Моя одноклассница и подруга детства Майя Бараташвили готовилась к записи цыганских романсов, к тому же у нее оставалось совсем немного времени до запланированного в Германии концерта.
Патриархи джаза — Игорь Бриль, Михаил Окунь, Иорн Скогхим, Тамаз Курашвили, Джордж Дюк, Майя совершенно спокойно чувствовала себя на сцене с этими корифеями джаза. «Когда Майя Бараташвили набирает воздух для пения и диафрагма ее расширяется, мир сжимается» — эта фраза любителя джаза Эми Спеллинга была совершенной истиной.
Красивая, высокая, стройная, удивительно организованная, одна из лучших представительниц подлинного колена рода Бараташвили, она была всегда максимально тактичной.
— Лалусик, у меня есть к тебе разговор. Если ты дома — заеду, — послышался в воскресенье теплый голос Майи. Конечно же, в воскресенье, ведь в другие дни она работала в Американской торговой палате, а по вечерам пела в клубе и, как следствие, не имела свободной минуты.

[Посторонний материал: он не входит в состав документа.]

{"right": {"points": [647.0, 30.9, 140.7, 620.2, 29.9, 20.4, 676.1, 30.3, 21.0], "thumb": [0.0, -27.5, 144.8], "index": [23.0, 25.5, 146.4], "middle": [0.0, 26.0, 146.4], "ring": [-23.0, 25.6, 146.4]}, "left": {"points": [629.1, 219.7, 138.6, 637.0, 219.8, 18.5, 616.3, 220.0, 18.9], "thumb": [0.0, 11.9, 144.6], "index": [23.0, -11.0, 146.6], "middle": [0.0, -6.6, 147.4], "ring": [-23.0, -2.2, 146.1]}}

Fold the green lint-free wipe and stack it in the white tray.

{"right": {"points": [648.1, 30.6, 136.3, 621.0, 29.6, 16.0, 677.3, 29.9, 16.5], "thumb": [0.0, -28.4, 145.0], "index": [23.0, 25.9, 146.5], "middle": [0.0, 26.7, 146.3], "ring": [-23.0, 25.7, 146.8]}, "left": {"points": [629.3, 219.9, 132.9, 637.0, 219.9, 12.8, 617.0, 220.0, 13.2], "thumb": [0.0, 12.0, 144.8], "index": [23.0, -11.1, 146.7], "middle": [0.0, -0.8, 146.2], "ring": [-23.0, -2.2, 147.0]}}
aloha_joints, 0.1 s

Через полчаса Майя стояла на пороге моего ведзисского дома с постными пирожными.
— Не получилась диета, — сказала она и передала коробку с пирожными.

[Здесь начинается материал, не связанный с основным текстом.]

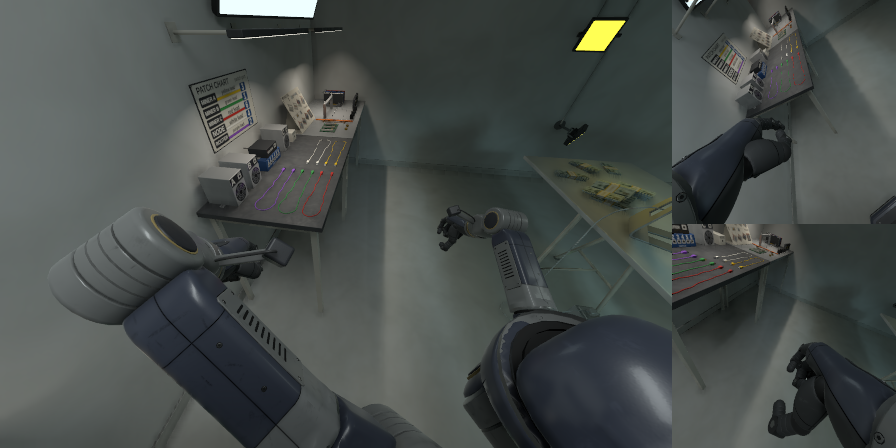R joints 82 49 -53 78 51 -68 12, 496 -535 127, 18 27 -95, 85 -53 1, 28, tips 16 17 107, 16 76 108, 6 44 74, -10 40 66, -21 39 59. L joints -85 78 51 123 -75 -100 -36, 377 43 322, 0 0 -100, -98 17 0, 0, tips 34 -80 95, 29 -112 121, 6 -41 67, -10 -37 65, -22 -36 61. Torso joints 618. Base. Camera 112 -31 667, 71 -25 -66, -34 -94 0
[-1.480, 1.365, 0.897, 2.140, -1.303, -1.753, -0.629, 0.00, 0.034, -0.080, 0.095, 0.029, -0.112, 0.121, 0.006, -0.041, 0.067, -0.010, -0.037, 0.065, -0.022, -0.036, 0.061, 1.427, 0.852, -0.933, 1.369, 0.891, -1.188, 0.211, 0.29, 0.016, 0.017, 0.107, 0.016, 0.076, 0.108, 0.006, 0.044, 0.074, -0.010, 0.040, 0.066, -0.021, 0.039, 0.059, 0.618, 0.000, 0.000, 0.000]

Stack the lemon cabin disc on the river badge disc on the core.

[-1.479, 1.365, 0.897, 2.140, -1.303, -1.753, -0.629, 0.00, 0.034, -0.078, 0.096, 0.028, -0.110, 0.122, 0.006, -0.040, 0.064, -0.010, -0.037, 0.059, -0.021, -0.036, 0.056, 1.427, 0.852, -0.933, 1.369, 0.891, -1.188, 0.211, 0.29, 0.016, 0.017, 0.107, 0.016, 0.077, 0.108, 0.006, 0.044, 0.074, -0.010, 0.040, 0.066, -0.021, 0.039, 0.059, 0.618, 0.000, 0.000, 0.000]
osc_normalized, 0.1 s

Майя пошла в детскую, поцеловала спящего крестника и вернулась.
— Лали, очень тебя прошу, не смей петь этому ребенку даже колыбельную, Сандро ты уже испортила слух, сейчас хоть этого не трогай. А если он все-таки не засыпает, включи ему мой диск.

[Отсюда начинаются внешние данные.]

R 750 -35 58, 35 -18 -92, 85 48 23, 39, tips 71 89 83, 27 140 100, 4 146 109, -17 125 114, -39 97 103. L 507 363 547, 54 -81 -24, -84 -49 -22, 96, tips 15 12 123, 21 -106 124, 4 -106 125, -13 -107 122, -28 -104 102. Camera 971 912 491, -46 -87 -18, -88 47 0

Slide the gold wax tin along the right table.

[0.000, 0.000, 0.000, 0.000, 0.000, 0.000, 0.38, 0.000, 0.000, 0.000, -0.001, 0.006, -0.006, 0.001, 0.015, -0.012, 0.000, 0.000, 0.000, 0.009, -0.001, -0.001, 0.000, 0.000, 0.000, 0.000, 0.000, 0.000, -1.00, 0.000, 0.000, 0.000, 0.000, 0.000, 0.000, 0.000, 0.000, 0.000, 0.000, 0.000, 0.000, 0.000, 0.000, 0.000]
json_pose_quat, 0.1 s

Майя всегда протестовала даже против моего тихого, но фальшивого пения.
— Ты не должна петь и вполголоса, чтобы не испортить мальчика, — смеялась надо мной Майя.
— Ладно, ну подумаешь, если он не будет петь в Ла Скала, у нас в роду нет ни одного певца, — отшутилась я.
Майя рассказала мне о запланированных в Германии гастролях, и мы приступили к разработке дизайна ее концертного платья.
— Ты ведь знаешь, как тебе подходит классический костюм, чуть украшенный стразами, — говорила я.
— Не знаю, может быть не стоит особенно выпендриваться?
— Что ты говоришь, там будут профессионалы со всего мира. Ну и езжай тогда во фланелевом халате!
— Боже, откуда ты берешь эти глупости, — засмеялись мы обе.
— А теперь поделись своими новостями, и то, что знаю, и что нет, — сказала Майя, и я тотчас поняла, что она хотела узнать.
— Что тебе сказать, я очень много работаю, устаю, как кахетинский осел. Мы с Мишико расстались навсегда.
— Это я знаю. А потом? — Майя была категоричной.
— А потом, кажется, у меня роман с Канделаки.
— Кажется или действительно? — докапывалась Майя, приподняв очки.
— Действительно.
— Ты знаешь, Лали, что я никогда не влезаю в чужую жизнь, но ты мне как сестра. Объясни, что происходит? Ведь ты понимаешь, что это бесперспективный ход? На чужом несчастье свое счастье не построишь. У него есть жена.
— Это не ход, а падение. Ты думаешь, я столько не понимаю? Марикуна, Эрэкле и Манана считают меня сумасшедшей. Кети ждет ребенка, я ей не говорю и половины, чтобы не тревожить. Что поделаешь, никак не могу себя побороть. Это какая-то мистика.
— Не ты ли утверждала всю жизнь, что таких глупостей не существует? Не ты ли ругалась с до беспамятства влюбленной Кети, что нельзя мужчине показывать свои чувства, а тем более, что потеряла от него голову! Что с тобой происходит?